I'm not sure whether the operation of get the vcpu's priority-level is
expensive on all architectures, so I record it in kvm_sched_out() for
minimal the extra cycles cost in kvm_vcpu_on_spin().

>> +				continue;
>>  			if (!kvm_vcpu_eligible_for_directed_yield(vcpu))
>>  				continue;
>>  
>> @@ -4009,8 +4013,11 @@ static void kvm_sched_out(struct preempt_notifier *pn,
>>  {
>>  	struct kvm_vcpu *vcpu = preempt_notifier_to_vcpu(pn);
>>  
>> -	if (current->state == TASK_RUNNING)
>> +	if (current->state == TASK_RUNNING) {
>>  		vcpu->preempted = true;
>> +		vcpu->in_kernmode = kvm_arch_vcpu_spin_kernmode(vcpu);
>> +	}
>> +
> 
> so you don't have to do this change, too.
> 
>>  	kvm_arch_vcpu_put(vcpu);
>>  }
>>  
>>
> 
>

David Hildenbrand July 31, 2017, 12:27 p.m.
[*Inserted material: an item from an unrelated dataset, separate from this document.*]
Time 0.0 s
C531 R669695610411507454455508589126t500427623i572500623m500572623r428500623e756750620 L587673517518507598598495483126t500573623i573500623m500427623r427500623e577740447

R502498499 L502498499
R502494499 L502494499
UTC | #3

> I'm not sure whether the operation of get the vcpu's priority-level is
> expensive on all architectures, so I record it in kvm_sched_out() for
> minimal the extra cycles cost in kvm_vcpu_on_spin().
> 

as you only care for x86 right now either way, you can directly optimize
here for the good (here: x86) case (keeping changes and therefore
possible bugs minimal).

Cornelia Huck July 31, 2017, 12:31 p.m. UTC | #4

On Mon, 31 Jul 2017 20:08:14 +0800
"Longpeng (Mike)" <longpeng2@huawei.com> wrote:

> Hi David,
> 
> On 2017/7/31 19:31, David Hildenbrand wrote:

> >> diff --git a/include/linux/kvm_host.h b/include/linux/kvm_host.h
> >> index 648b34c..f8f0d74 100644
> >> --- a/include/linux/kvm_host.h
> >> +++ b/include/linux/kvm_host.h
> >> @@ -272,6 +272,9 @@ struct kvm_vcpu {
> >>  	} spin_loop;
> >>  #endif
> >>  	bool preempted;
> >> +	/* If vcpu is in kernel-mode when preempted */
> >> +	bool in_kernmode;
> >> +  
> > 
> > Why do you have to store that ...
> >   
> 
> > [...]> +	me->in_kernmode = kvm_arch_vcpu_spin_kernmode(me);
> >>  	kvm_vcpu_set_in_spin_loop(me, true);
> >>  	/*
> >>  	 * We boost the priority of a VCPU that is runnable but not
> >> @@ -2351,6 +2353,8 @@ void kvm_vcpu_on_spin(struct kvm_vcpu *me)
> >>  				continue;
> >>  			if (swait_active(&vcpu->wq) && !kvm_arch_vcpu_runnable(vcpu))
> >>  				continue;
> >> +			if (me->in_kernmode && !vcpu->in_kernmode)  
> > 
> > Wouldn't it be easier to simply have
> > 
> > in_kernel = kvm_arch_vcpu_in_kernel(me);
> > ...
> > if (in_kernel && !kvm_arch_vcpu_in_kernel(vcpu))
> > ...
> >   
> 
> I'm not sure whether the operation of get the vcpu's priority-level is
> expensive on all architectures, so I record it in kvm_sched_out() for
> minimal the extra cycles cost in kvm_vcpu_on_spin().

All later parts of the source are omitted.